How badly had she been abused?
She had a bruise on her shoulder, which was bare. Her pale blue dress had thin spaghetti straps. If she’d gotten that injury in captivity, the bruise should have faded by now. Why did it look so fresh and painful?
She blinked and stared up at him, the dread still in her pale blue eyes.
“What’s wrong?” he asked her.
Clutching her son tightly against her with one arm—maybe too tightly, if Dane could guess from how hard he was crying—she gestured with her other hand at the window. “Someone was t
here, trying to get in.”
He glanced at the window. Sunlight glinted off the glass. “Nobody’s there.”
“There was,” she insisted, her voice tremulous. With fear or doubt?
He glanced around the room, at the teenage girls who struggled to comfort crying babies and toddlers. One of the girls shook her head. “I didn’t see anyone.”
“There was a shadow,” the other babysitter, the one with the black hair, said. “I’m not sure...”
If it was human, or just a shadow...
Emilia reached out now and clasped Dane’s arm. His skin tingled beneath her fingers. “There was someone there trying to open the window.”
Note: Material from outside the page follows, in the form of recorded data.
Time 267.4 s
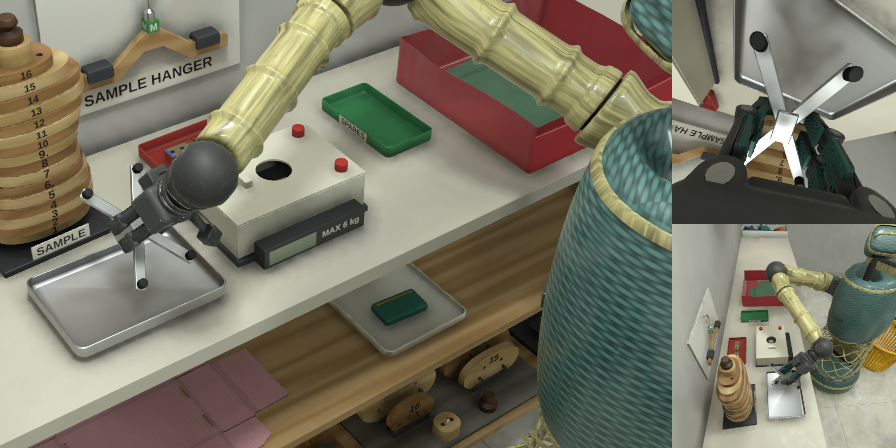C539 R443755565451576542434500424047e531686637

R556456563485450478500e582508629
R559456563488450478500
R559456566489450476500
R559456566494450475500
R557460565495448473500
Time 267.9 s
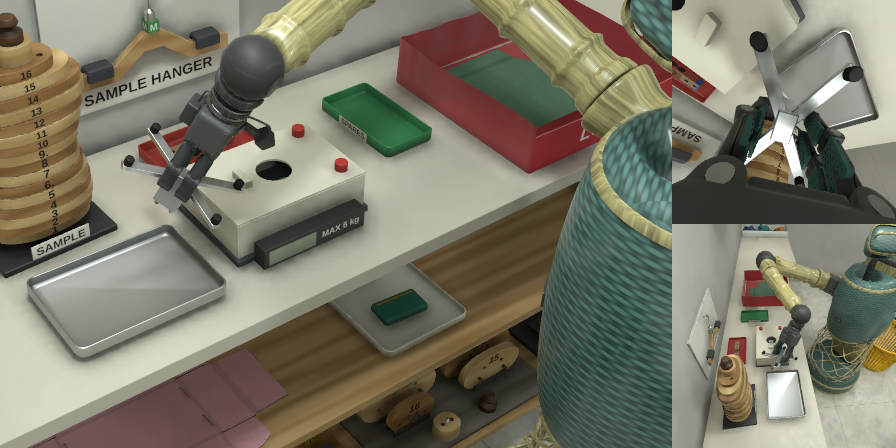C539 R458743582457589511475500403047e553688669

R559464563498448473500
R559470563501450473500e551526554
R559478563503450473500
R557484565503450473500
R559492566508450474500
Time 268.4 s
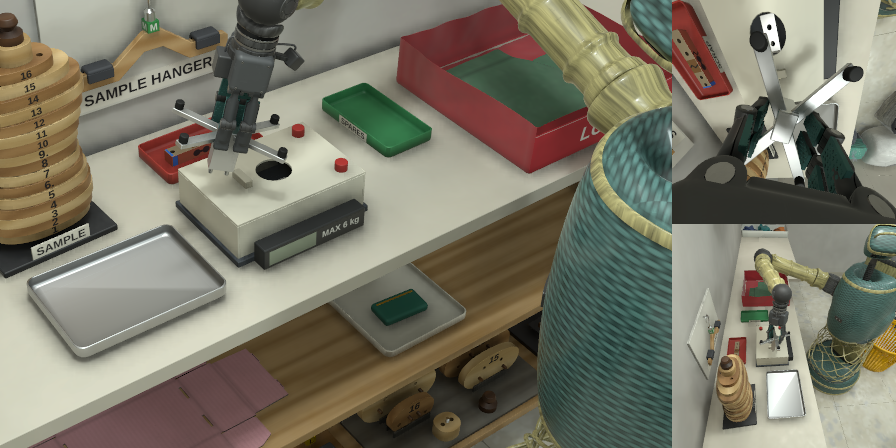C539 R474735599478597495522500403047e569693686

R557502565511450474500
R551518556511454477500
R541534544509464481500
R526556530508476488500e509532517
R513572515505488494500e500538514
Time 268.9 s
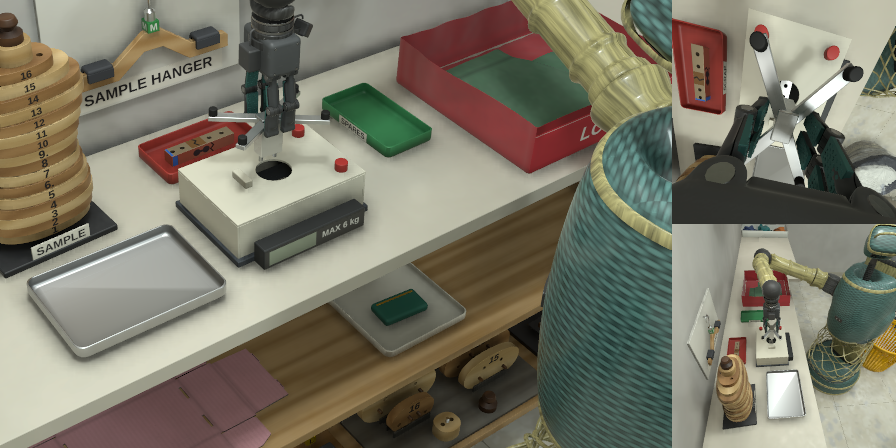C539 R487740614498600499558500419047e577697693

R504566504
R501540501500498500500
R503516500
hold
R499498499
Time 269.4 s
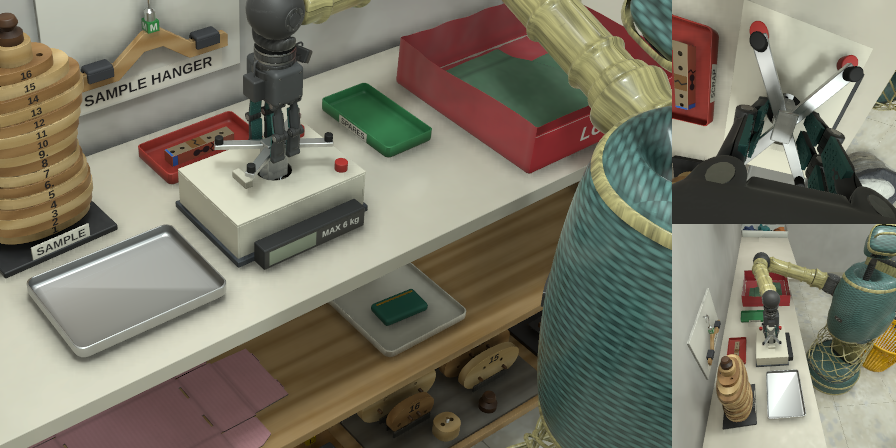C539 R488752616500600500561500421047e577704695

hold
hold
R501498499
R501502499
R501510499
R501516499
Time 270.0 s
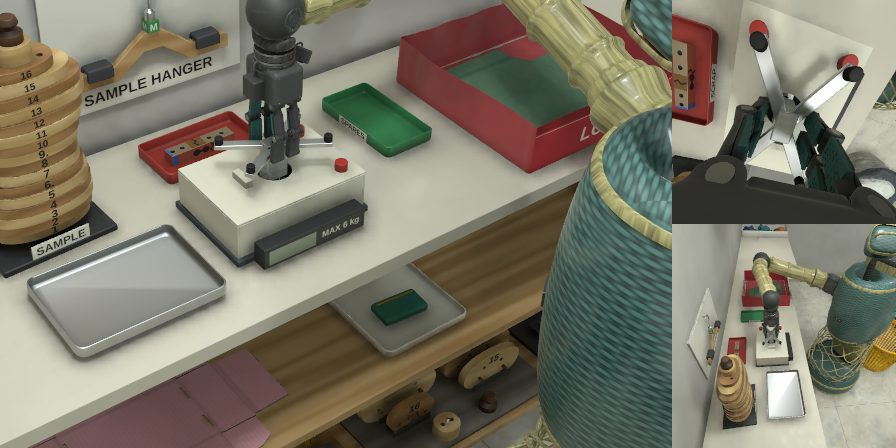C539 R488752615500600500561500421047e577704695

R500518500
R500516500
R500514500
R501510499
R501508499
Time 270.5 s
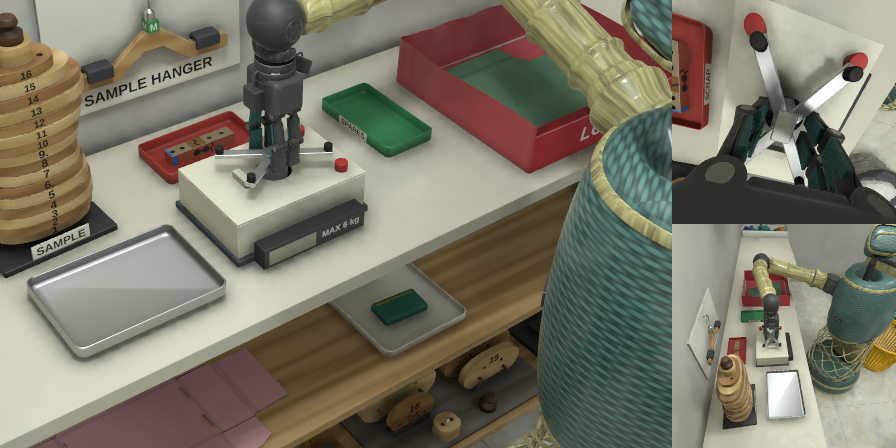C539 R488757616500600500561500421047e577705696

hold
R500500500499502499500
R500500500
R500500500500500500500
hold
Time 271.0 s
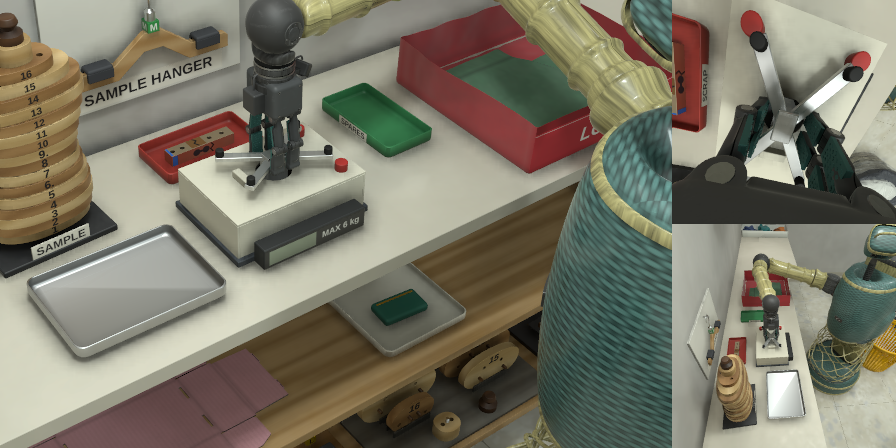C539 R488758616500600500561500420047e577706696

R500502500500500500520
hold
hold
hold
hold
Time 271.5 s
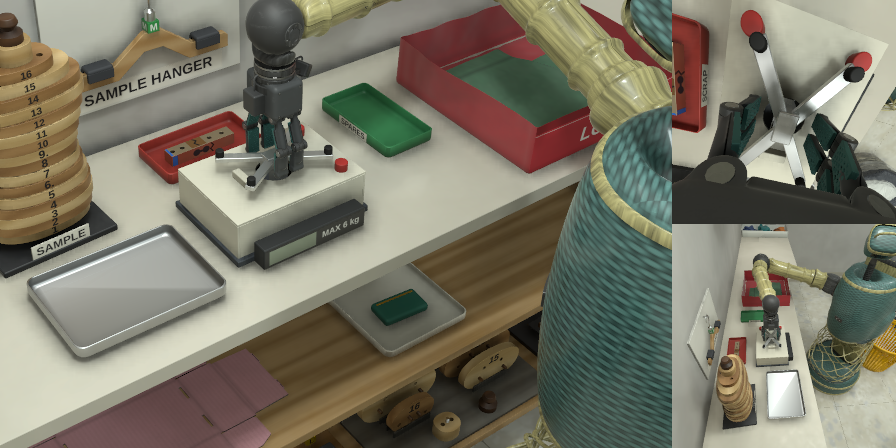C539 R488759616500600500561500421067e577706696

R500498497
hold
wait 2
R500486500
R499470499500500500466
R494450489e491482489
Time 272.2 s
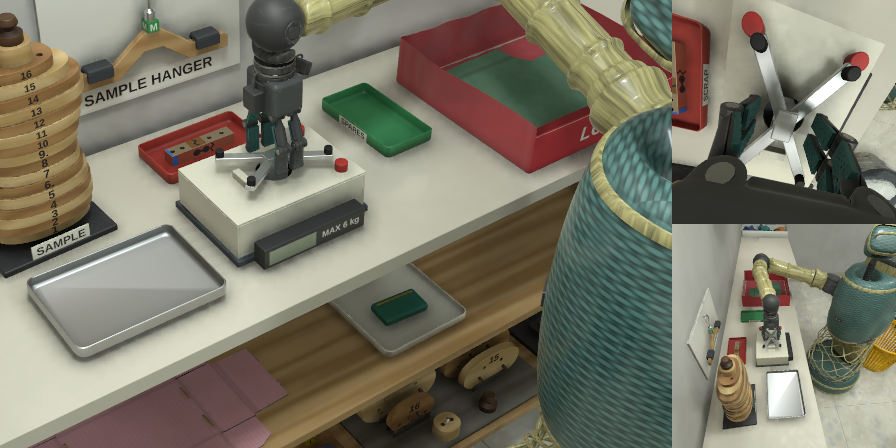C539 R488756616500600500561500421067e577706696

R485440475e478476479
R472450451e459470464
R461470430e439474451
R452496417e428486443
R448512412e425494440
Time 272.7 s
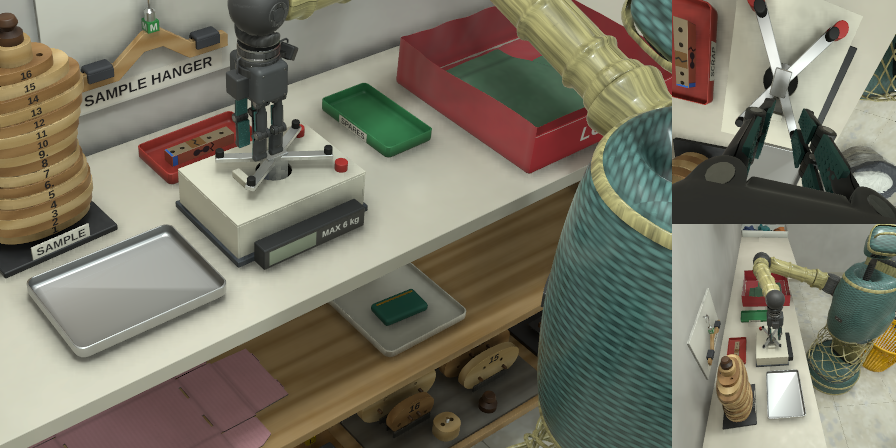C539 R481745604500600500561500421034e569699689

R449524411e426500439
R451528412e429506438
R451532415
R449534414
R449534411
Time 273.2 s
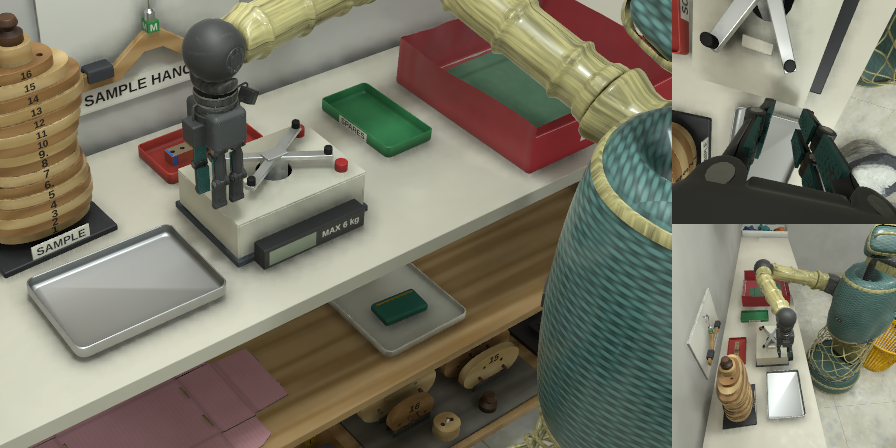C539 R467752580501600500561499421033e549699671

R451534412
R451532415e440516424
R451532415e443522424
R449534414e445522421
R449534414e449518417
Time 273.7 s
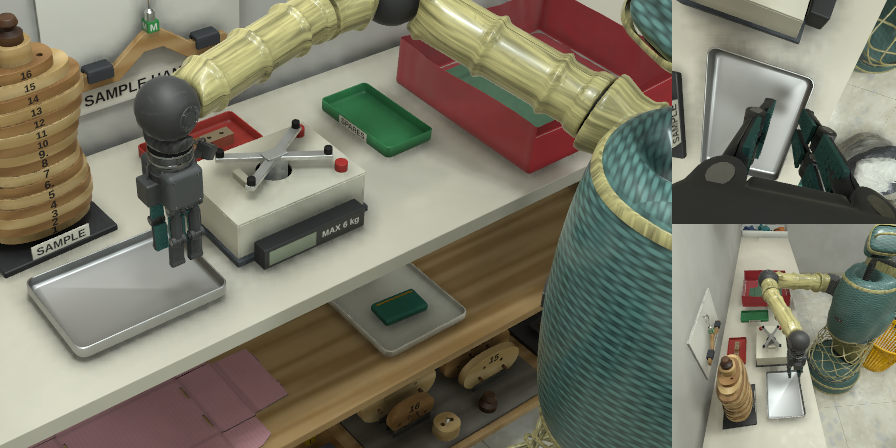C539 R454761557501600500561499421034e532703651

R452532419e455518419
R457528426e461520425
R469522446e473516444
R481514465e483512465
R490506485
He nodded. “I’ll check it out.” But she held tightly to his arm, so he couldn’t pull away and escape her and all those crying children.
If he didn’t leave soon, he might do something stupid...like reach for her again, like try to hold her like he had tried the night she’d awoken in the hospital, screaming. That had been a mistake on his part. He wasn’t made for comforting—women or kids. He couldn’t give what he’d never received.
He glanced down at her hand on his arm, and she jerked it away as if embarrassed that she’d been holding on to him. As he passed her, she murmured, “Thank you.”
He wasn’t certain if there was really anything to check out. But when he headed outside, he found other bodyguards walking the grounds. His invitation really had been an assignment. Security was high at this wedding.
High enough?
Why would someone have been trying to get inside the nursery? Or had they just been looking for an open window to get inside the church undetected?
He walked around the white brick building to the back and found the window to the nursery. The woodchips beneath it had been disturbed, some brushed aside enough that he could make out a footprint.
He leaned down and peered into the window, and his gaze met Emilia’s pale blue one through the glass. He nodded. And it was as if her shoulders slumped with relief when she should have been tensing with fear.